Still searching for answers to this herself, Alex arrives in New Haven tasked by her mysterious benefactors with monitoring the activities of Yale’s secret societies. These eight windowless “tombs” are well-known to be haunts of the future rich and powerful, from high-ranking politicos to Wall Street and Hollywood’s biggest players. But their occult activities are revealed to be more sinister and more extraordinary than any paranoid imagination might conceive.
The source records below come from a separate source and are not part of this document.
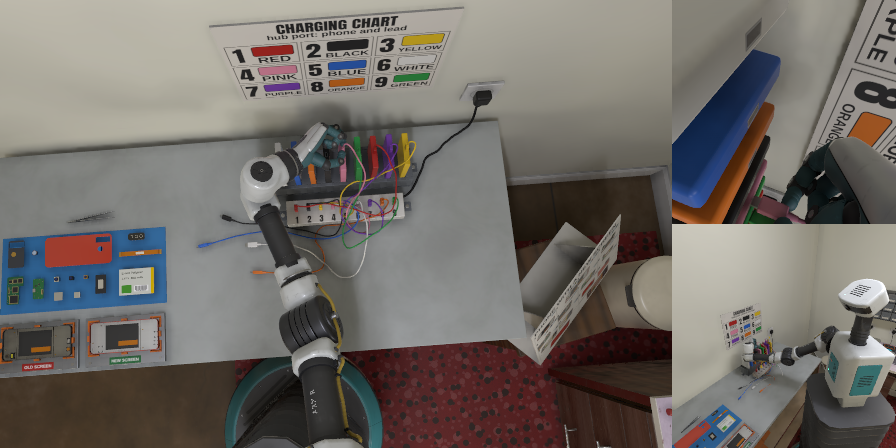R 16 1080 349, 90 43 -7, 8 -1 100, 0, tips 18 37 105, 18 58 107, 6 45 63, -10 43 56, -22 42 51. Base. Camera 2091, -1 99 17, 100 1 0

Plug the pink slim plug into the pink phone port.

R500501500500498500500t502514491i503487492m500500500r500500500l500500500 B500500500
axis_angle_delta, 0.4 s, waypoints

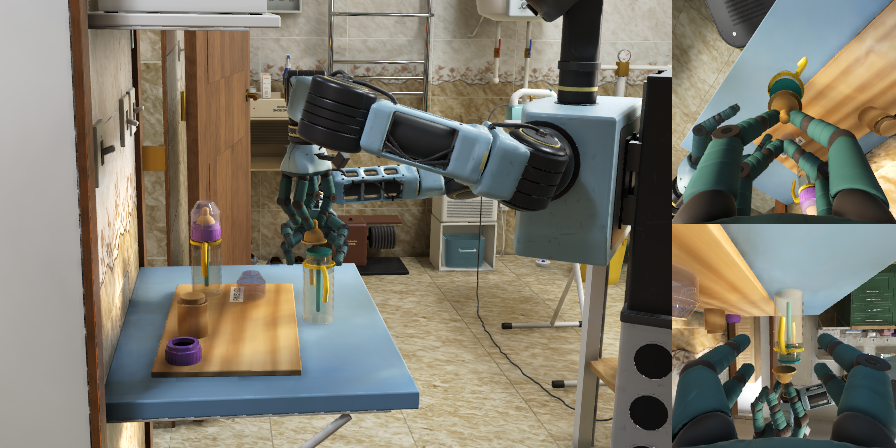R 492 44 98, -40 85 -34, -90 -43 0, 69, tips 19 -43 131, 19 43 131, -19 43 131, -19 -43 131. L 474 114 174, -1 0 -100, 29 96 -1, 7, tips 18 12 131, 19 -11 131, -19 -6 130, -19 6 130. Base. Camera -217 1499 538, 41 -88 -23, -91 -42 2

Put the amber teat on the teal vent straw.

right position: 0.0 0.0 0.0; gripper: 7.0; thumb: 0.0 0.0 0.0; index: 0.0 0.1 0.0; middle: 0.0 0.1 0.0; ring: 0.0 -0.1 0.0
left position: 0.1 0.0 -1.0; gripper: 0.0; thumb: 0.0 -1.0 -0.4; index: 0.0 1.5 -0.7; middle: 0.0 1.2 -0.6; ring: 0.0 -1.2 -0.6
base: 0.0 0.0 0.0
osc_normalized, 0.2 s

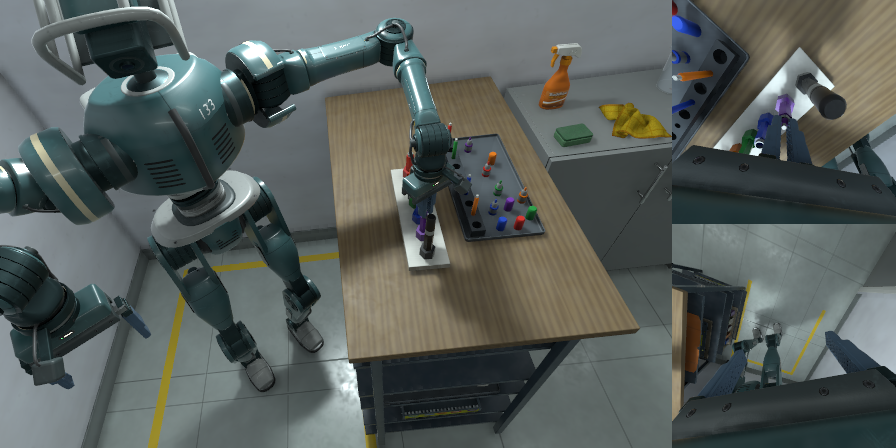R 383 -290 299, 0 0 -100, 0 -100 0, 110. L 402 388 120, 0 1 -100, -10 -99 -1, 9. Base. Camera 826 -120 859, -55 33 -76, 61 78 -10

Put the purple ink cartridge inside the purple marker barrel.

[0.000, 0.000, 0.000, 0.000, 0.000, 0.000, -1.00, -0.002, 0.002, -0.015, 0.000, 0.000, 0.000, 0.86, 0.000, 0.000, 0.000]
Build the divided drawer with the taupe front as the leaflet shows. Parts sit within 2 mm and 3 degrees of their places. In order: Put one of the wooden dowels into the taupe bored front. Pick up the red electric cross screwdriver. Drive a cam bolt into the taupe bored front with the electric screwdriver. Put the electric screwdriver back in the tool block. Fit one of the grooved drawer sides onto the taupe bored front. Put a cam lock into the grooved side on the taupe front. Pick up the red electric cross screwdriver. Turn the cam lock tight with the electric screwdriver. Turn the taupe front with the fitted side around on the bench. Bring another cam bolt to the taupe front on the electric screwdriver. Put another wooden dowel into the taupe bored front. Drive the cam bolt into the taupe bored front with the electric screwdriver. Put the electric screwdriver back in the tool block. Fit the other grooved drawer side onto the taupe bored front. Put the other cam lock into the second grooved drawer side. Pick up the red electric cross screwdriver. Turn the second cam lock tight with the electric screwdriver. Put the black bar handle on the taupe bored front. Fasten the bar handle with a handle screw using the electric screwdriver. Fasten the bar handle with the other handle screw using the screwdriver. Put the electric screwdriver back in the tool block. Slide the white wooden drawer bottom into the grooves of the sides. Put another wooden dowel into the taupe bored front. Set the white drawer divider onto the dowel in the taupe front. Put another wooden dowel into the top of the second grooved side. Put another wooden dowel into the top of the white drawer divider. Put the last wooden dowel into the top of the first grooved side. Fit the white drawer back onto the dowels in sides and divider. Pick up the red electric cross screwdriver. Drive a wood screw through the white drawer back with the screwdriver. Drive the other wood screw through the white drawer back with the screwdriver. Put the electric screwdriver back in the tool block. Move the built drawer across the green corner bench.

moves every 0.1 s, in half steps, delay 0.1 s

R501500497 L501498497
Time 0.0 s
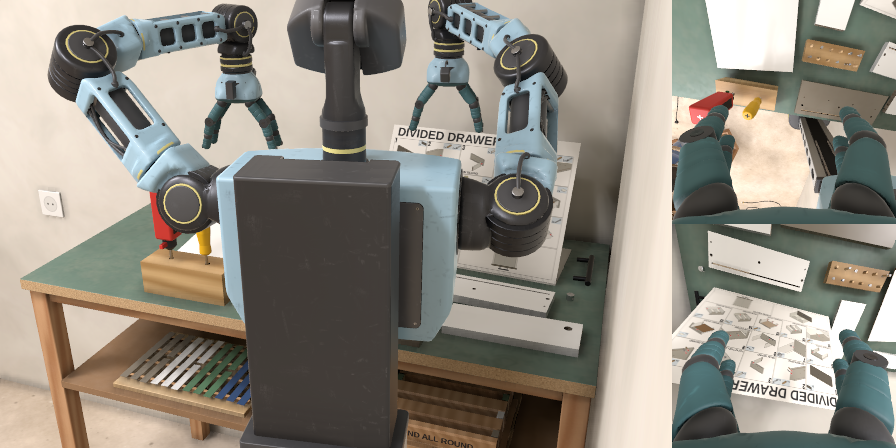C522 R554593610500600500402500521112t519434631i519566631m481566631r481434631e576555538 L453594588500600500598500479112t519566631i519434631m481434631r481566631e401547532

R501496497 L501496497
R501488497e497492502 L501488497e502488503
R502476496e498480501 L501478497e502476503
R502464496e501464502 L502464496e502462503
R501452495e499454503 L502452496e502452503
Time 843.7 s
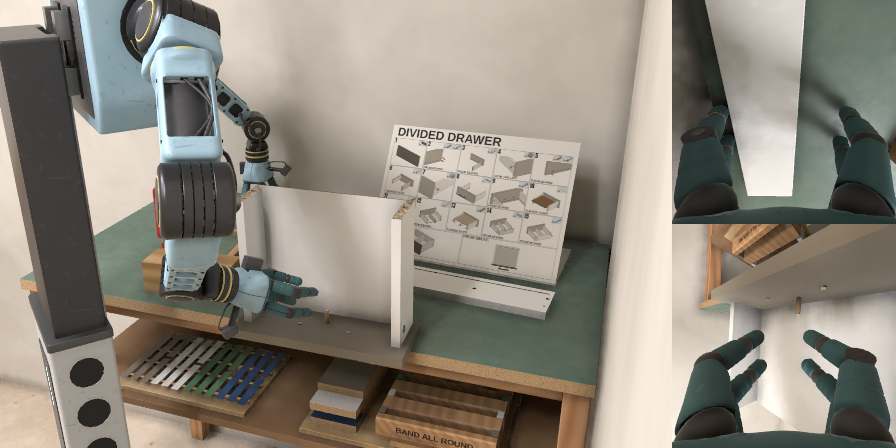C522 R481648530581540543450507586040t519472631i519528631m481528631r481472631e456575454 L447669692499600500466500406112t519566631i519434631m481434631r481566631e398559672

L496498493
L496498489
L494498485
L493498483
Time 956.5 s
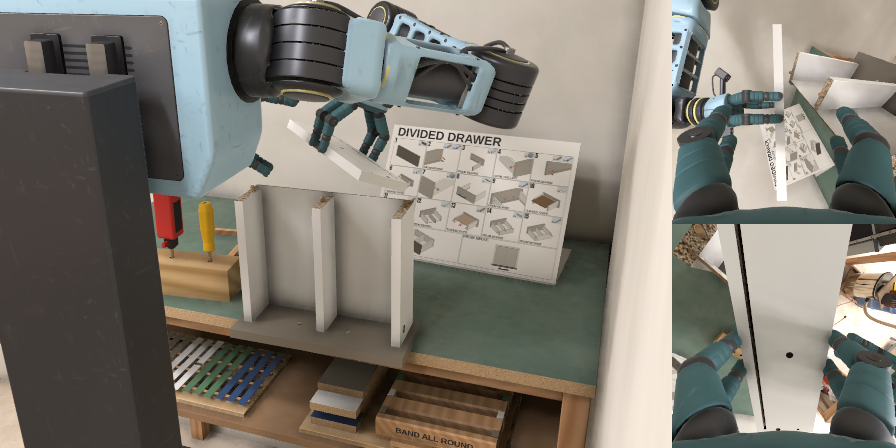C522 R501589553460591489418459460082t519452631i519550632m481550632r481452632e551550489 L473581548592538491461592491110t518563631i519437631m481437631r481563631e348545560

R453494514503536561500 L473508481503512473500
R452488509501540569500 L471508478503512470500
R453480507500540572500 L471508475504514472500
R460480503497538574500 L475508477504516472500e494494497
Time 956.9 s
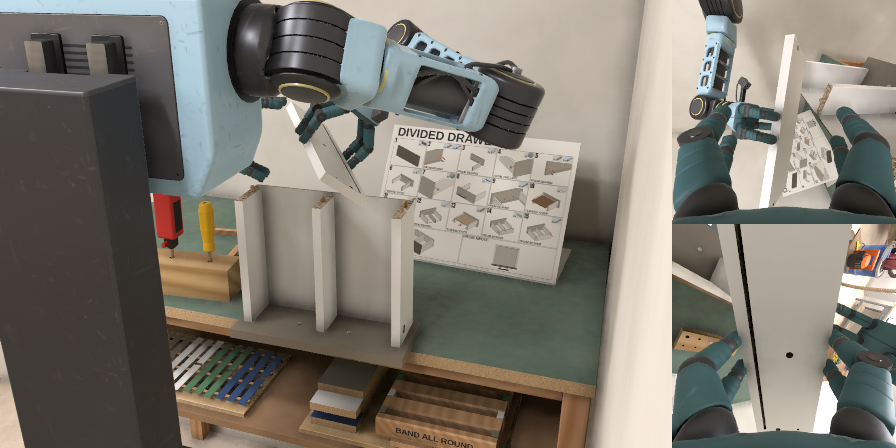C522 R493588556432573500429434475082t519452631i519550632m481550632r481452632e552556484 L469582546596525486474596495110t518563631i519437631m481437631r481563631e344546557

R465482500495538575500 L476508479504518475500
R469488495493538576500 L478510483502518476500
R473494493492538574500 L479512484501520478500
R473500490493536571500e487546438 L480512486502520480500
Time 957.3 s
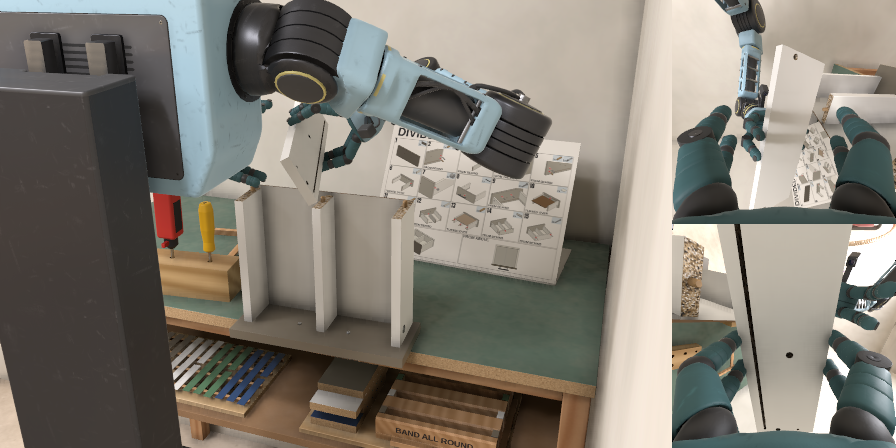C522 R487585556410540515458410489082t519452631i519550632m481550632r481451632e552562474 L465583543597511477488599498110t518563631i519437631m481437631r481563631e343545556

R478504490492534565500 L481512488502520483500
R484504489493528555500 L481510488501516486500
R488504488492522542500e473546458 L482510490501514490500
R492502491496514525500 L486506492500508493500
Review: I was never going to be Ivy League material and I never had the aspirations to be. The only thing that sounded at all interesting about Yale was the collection of secret societies that are scattered throughout the campus community, but even that came off as pretentious as hell to teenage me (though secretly I thought how cool to be admitted into one). Never did I consider that these secret societies would make a genuinely solid premise to a dark fantasy novel, but if anyone could pull it off, it would be Leigh Bardugo. Which brings us to “Ninth House”, Bardugo’s foray from YA fantasy into adult dark fantasy, a jump that I was very interested in seeing in motion. While I haven’t really cared for Bardugo’s fantasy tales like the “Grisha” series or the “Six of Crows” duology, I liked her take on “Wonder Woman”, and LOVED her short story “Verse Chorus Verse”. It stood to reason that Bardugo would probably do something at least interesting with a dark fantasy magic story set on the Yale Campus. I went in with midlevel expectations, and those expectations were blown out of the water. I loved “Ninth House”.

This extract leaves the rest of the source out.